NOTA di Nazzarena Zorzella
La pronuncia del Consiglio di Stato, qui rassegnata, è di sicuro interesse per i cittadini stranieri, ai quali le questure non rinnovano il permesso di soggiorno nelle more del rinnovo del passaporto, lasciandoli nel limbo per lungo tempo (tanto è necessario per il rilascio del passaporto), ma è altresì di interesse per i titolari di protezione sussidiaria o umanitaria, ai quali non viene rilasciato il titolo di viaggio, previsto invece per i titolari di status di rifugiato.

 

Revoca del permesso di soggiorno per maltrattamenti in famiglia: presupposti
Il Tar Lombardia, Milano, con la sentenza n. 2770/2019 ha annullato il provvedimento del questore di Milano che aveva disposto la revoca ad un cittadino straniero a seguito di assoggettamento a misura cautelare penale «dell’allontanamento dalla casa familiare e del divieto di avvicinamento ai figli e alla moglie, in quanto indagato per il reato di maltrattamenti in famiglia, ai danni di due dei suoi tre figli e della moglie» per il reato di maltrattamenti in famiglia. Misura da cui il questore aveva tratto il convincimento della sua pericolosità sociale.
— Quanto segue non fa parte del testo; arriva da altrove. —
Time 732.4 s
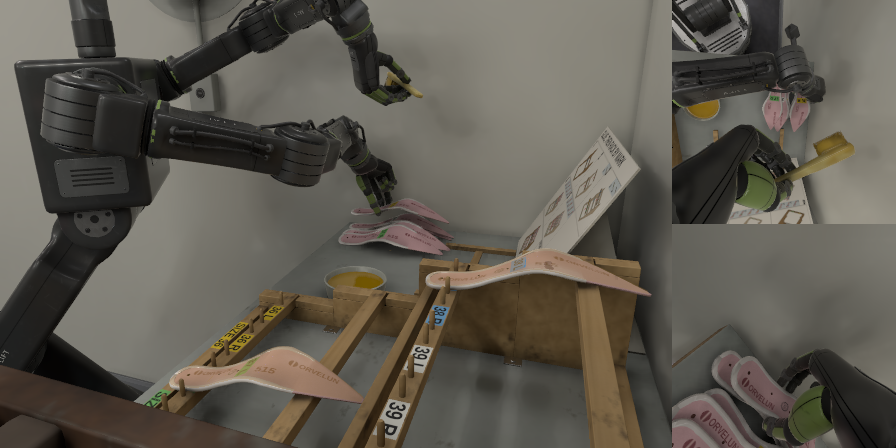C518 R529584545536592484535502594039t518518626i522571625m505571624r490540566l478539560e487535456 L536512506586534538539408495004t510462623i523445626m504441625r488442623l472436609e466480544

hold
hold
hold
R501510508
Il Tar annulla detto provvedimento in quanto il questore ha assunto in maniera automatica la qualificazione di pericolosità sociale, omettendo di considerare la complessità della situazione familiare risultante dagli atti procedimentali (due dei tre figli della moglie sono affetti da disturbi comportamentali e cognitivi gravi), l’intervenuta modifica della misura cautelare con cui il GIP aveva autorizzato il cittadino straniero a visitare la moglie in ospedale, a incontrare il figlio minore e ad avvicinarsi al figlio maggiore (incapace di provvedere a se stesso) per provvedere al suo accudimento, ignorando anche la relazione del Comune di Milano che dava conto del comportamento positivo del cittadino straniero, che seguiva tutte le indicazioni dategli dai Servizi, provvedendo effettivamente all’accudimento della prole e senza tenere conto, infine, del percorso psicologico e terapeutico intrapreso.
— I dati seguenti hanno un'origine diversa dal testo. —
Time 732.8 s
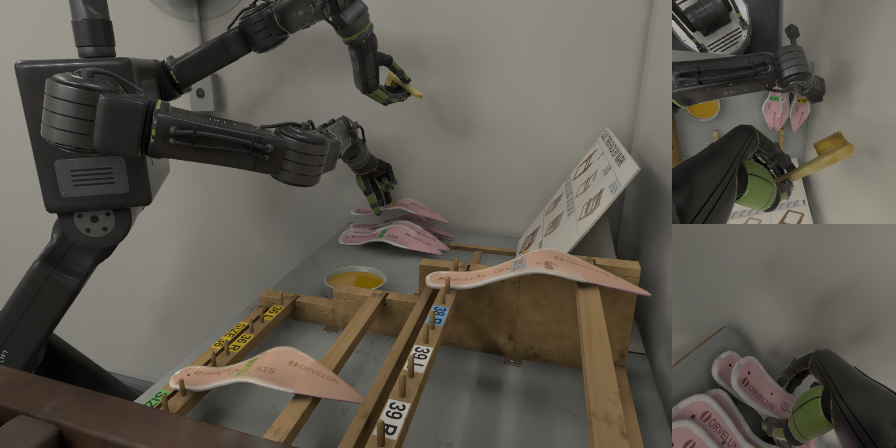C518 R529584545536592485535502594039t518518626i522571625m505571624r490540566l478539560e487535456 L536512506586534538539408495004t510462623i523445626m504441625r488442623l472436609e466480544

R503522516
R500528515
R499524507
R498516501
In sede processuale il Tar ha richiesto al Comune di Milano una relazione sociale, da cui emerge il lento ma progressivo miglioramento della situazione familiare, oggettivamente problematica, tanto che «ne deriva che i comportamenti di rilevanza penale valorizzati dall’Amministrazione sono maturati e devono essere collocati in un particolare contesto temporale, sicché non sono espressivi di un’attuale e concreta pericolosità sociale del ricorrente, in quanto egli ha dato prova di attivarsi proficuamente per la gestione e la cura dei figli problematici, tanto che, ben prima dell’adozione del decreto impugnato, il giudice penale ha modificato la misura cautelare, così da consentirgli di occuparsi dei figli e di incontrare la moglie».
Proprio in conseguenza della parziale istruttoria sottesa al provvedimento di revoca del permesso di soggiorno, il Tar Milano l’ha, dunque, annullato.